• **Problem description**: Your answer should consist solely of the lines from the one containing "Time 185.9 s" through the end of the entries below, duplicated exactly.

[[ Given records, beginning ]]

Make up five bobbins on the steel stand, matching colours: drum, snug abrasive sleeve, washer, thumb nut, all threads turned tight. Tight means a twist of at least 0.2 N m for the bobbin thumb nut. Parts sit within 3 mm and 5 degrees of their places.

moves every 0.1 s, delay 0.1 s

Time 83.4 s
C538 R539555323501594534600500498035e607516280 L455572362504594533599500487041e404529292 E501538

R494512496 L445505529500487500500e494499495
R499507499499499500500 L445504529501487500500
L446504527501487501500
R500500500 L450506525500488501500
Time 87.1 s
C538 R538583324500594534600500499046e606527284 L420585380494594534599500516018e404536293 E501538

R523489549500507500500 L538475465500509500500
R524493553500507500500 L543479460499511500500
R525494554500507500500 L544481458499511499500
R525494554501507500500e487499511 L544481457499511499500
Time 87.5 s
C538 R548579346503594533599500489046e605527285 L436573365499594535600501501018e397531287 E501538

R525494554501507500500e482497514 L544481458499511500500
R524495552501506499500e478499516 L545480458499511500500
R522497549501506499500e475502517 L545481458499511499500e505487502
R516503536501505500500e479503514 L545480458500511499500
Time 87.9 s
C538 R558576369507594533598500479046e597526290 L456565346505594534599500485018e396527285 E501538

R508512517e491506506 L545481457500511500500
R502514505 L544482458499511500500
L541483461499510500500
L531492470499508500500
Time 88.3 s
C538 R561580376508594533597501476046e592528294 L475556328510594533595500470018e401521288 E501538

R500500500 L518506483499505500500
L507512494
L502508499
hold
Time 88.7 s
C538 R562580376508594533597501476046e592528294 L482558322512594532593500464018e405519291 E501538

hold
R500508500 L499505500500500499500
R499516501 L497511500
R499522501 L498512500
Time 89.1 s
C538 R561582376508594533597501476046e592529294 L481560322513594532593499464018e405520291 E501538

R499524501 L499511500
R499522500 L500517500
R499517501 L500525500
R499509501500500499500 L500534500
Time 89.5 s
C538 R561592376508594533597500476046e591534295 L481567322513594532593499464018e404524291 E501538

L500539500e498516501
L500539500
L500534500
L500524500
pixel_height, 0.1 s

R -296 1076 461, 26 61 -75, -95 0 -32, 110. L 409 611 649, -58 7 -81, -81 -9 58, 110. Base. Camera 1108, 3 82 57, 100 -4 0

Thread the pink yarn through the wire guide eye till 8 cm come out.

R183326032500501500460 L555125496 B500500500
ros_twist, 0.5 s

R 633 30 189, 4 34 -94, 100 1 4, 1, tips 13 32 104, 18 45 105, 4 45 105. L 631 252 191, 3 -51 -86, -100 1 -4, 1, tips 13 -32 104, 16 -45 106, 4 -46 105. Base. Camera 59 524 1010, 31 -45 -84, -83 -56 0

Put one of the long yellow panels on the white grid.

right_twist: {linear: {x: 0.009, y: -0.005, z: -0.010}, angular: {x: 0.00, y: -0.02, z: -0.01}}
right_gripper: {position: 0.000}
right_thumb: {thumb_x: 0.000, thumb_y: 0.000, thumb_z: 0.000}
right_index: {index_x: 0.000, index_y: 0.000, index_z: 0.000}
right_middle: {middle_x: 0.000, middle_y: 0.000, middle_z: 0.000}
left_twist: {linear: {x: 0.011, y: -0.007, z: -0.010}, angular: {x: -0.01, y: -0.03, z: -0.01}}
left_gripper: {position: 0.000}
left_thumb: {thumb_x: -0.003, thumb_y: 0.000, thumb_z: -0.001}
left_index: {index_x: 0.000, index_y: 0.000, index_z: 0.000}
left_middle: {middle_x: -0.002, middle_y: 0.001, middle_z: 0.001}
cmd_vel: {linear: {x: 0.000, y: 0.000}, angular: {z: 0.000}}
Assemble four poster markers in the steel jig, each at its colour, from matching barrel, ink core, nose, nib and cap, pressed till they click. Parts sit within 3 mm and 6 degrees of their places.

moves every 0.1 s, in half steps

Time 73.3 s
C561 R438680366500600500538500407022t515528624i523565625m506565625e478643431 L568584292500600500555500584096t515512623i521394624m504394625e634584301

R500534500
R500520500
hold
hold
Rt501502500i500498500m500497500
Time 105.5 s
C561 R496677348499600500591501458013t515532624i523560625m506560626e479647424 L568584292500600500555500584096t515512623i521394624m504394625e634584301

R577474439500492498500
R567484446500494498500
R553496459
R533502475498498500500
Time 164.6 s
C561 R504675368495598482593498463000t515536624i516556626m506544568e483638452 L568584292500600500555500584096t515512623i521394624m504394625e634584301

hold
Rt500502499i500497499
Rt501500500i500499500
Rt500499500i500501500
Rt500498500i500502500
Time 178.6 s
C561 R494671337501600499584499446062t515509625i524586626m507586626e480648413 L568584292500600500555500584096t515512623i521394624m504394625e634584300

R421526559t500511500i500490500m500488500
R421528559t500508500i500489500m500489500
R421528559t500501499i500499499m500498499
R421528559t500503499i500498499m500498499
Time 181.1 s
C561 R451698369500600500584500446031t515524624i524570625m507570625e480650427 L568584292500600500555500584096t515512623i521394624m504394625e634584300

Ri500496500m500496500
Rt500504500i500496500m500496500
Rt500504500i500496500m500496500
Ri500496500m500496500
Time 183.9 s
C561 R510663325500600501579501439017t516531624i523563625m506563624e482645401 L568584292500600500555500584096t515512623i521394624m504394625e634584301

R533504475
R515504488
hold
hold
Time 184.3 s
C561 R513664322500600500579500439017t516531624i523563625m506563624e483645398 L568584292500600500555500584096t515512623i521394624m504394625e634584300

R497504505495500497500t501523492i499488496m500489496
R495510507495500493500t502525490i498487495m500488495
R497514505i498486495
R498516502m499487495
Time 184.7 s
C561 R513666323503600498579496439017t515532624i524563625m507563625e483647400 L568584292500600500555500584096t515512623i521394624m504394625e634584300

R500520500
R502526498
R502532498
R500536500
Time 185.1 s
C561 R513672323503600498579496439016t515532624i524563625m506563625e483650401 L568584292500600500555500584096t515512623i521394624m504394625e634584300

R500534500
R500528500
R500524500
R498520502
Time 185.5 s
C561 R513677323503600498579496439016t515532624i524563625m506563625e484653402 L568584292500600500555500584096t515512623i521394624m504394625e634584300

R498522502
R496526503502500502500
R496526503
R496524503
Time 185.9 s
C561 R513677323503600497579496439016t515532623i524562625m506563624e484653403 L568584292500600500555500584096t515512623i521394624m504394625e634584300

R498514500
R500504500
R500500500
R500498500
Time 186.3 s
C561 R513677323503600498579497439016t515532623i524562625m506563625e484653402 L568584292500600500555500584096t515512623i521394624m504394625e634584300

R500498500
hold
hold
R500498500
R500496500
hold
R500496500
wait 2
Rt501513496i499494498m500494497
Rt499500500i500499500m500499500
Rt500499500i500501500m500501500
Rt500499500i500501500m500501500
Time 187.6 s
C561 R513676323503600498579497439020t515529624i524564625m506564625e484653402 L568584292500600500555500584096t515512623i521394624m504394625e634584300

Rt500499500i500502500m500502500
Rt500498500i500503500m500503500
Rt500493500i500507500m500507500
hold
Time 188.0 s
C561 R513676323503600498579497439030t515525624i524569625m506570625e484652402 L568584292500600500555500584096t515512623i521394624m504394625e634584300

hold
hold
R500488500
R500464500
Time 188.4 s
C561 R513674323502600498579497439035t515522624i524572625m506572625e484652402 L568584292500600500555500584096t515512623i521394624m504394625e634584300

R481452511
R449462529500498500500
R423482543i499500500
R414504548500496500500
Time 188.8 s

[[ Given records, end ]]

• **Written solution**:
Time 185.9 s
C561 R513677323503600497579496439016t515532623i524562625m506563624e484653403 L568584292500600500555500584096t515512623i521394624m504394625e634584300

R498514500
R500504500
R500500500
R500498500
Time 186.3 s
C561 R513677323503600498579497439016t515532623i524562625m506563625e484653402 L568584292500600500555500584096t515512623i521394624m504394625e634584300

R500498500
hold
hold
R500498500
R500496500
hold
R500496500
wait 2
Rt501513496i499494498m500494497
Rt499500500i500499500m500499500
Rt500499500i500501500m500501500
Rt500499500i500501500m500501500
Time 187.6 s
C561 R513676323503600498579497439020t515529624i524564625m506564625e484653402 L568584292500600500555500584096t515512623i521394624m504394625e634584300

Rt500499500i500502500m500502500
Rt500498500i500503500m500503500
Rt500493500i500507500m500507500
hold
Time 188.0 s
C561 R513676323503600498579497439030t515525624i524569625m506570625e484652402 L568584292500600500555500584096t515512623i521394624m504394625e634584300

hold
hold
R500488500
R500464500
Time 188.4 s
C561 R513674323502600498579497439035t515522624i524572625m506572625e484652402 L568584292500600500555500584096t515512623i521394624m504394625e634584300

R481452511
R449462529500498500500
R423482543i499500500
R414504548500496500500
Time 188.8 s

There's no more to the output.